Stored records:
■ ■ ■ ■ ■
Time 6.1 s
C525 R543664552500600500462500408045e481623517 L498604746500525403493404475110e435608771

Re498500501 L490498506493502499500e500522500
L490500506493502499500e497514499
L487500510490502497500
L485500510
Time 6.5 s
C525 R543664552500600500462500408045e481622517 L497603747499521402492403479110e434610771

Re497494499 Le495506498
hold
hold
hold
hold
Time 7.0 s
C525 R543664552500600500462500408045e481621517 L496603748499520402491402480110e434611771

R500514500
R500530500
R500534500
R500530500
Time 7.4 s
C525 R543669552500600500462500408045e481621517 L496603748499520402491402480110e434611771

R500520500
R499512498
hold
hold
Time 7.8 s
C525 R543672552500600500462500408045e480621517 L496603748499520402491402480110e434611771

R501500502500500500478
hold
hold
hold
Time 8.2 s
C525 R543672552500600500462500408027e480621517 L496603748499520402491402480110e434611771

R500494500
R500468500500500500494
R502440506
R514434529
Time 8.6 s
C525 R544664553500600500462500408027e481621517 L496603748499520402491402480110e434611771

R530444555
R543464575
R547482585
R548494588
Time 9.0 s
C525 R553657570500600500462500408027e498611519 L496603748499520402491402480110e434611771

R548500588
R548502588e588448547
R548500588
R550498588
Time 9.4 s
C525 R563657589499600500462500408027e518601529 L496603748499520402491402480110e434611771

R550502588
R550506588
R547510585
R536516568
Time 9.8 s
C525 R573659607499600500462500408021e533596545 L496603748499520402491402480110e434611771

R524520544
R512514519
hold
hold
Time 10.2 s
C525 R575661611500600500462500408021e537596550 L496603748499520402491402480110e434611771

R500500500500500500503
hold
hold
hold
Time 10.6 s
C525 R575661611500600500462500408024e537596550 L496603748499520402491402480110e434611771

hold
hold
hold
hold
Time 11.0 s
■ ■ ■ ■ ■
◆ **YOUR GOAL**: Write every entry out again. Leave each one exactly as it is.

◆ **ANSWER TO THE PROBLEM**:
Time 6.1 s
C525 R543664552500600500462500408045e481623517 L498604746500525403493404475110e435608771

Re498500501 L490498506493502499500e500522500
L490500506493502499500e497514499
L487500510490502497500
L485500510
Time 6.5 s
C525 R543664552500600500462500408045e481622517 L497603747499521402492403479110e434610771

Re497494499 Le495506498
hold
hold
hold
hold
Time 7.0 s
C525 R543664552500600500462500408045e481621517 L496603748499520402491402480110e434611771

R500514500
R500530500
R500534500
R500530500
Time 7.4 s
C525 R543669552500600500462500408045e481621517 L496603748499520402491402480110e434611771

R500520500
R499512498
hold
hold
Time 7.8 s
C525 R543672552500600500462500408045e480621517 L496603748499520402491402480110e434611771

R501500502500500500478
hold
hold
hold
Time 8.2 s
C525 R543672552500600500462500408027e480621517 L496603748499520402491402480110e434611771

R500494500
R500468500500500500494
R502440506
R514434529
Time 8.6 s
C525 R544664553500600500462500408027e481621517 L496603748499520402491402480110e434611771

R530444555
R543464575
R547482585
R548494588
Time 9.0 s
C525 R553657570500600500462500408027e498611519 L496603748499520402491402480110e434611771

R548500588
R548502588e588448547
R548500588
R550498588
Time 9.4 s
C525 R563657589499600500462500408027e518601529 L496603748499520402491402480110e434611771

R550502588
R550506588
R547510585
R536516568
Time 9.8 s
C525 R573659607499600500462500408021e533596545 L496603748499520402491402480110e434611771

R524520544
R512514519
hold
hold
Time 10.2 s
C525 R575661611500600500462500408021e537596550 L496603748499520402491402480110e434611771

R500500500500500500503
hold
hold
hold
Time 10.6 s
C525 R575661611500600500462500408024e537596550 L496603748499520402491402480110e434611771

hold
hold
hold
hold
Time 11.0 s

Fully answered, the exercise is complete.